Other CEC cause "fatal: bad config file line 41 <nn> in <file>"
error:
 - "\r", return (CR)
 - "\f", form feed (FF)
 - "\a", alarm (bell) (BEL)
 - "\e", escape (ESC)
 - "\v", vertical tab (VT)
I think supporting "\e" could be useful, but also dangerous.

Octal char sequences (like \040 or \0 for NUL) are not supported
and result in "bad config file" error.

Literal/unknown escape sequences like "\w" or "\." also result
in "bad config file" error, with the obvious exception of escaping
quote character i.e. \" and escaping escape character i.e. \\

Values of configuration variables can span multiple lines by escaping
newline, i.e. putting \ as the last character. Nice. (This doesn't work
for comments, of course). This doesn't work for section headers nor key 
names.

-- 
Jakub Narebski
Poland
-

From: Jakub Narebski
Date: Friday, January 19, 2007 - 5:25 am

From config.c:parse_value:73

		if (c == '\\') {
			c = get_next_char();
			switch (c) {
			case '\n':
				continue;
			case 't':
				c = '\t';
				break;
			case 'b':
				c = '\b';
				break;
			case 'n':
				c = '\n';
				break;
			/* Some characters escape as themselves */
			case '\\': case '"':
				break;
			/* Reject unknown escape sequences */
			default:
				return NULL;
			}

-- 
Jakub Narebski
Poland
-

From: Johannes Schindelin
Date: Friday, January 19, 2007 - 6:20 am

Hi,


No, you should not just use the source. You should use the source _and_ 
complete the documentation.

Ciao,
Dscho

-

From: Jakub Narebski
Date: Friday, January 19, 2007 - 3:44 pm

Something like the patch below?

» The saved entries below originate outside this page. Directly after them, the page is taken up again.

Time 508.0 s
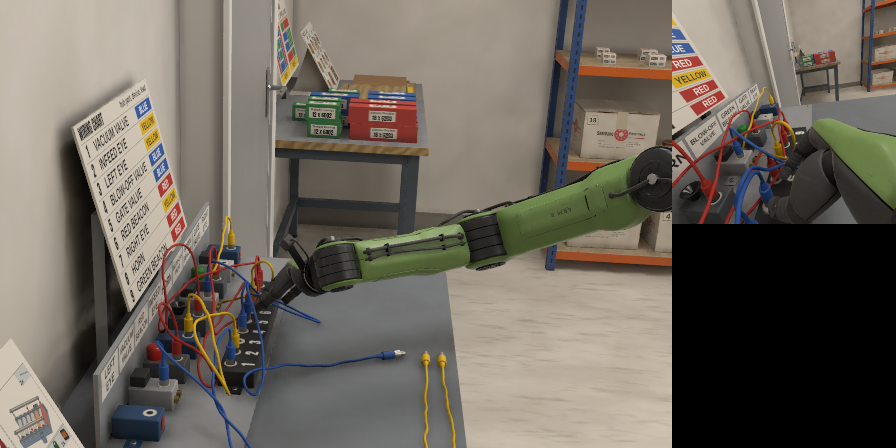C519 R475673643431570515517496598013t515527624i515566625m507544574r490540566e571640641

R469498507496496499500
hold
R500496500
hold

Untested! ("make doc" up to 
git-repo-config.txt compiles, though).

I'm not sure how to tell that you can have [section] if you have
[section "subsection"], but you don't need to. And I probably forgot
to add some information.

And I'm not sure if some behavior should not be changed, for example
allowing _any_ line to be continued with `\`, or that other character
escape sequences and perhaps also octal character sequences should be
allowed (either that or `\b` should not be parsed).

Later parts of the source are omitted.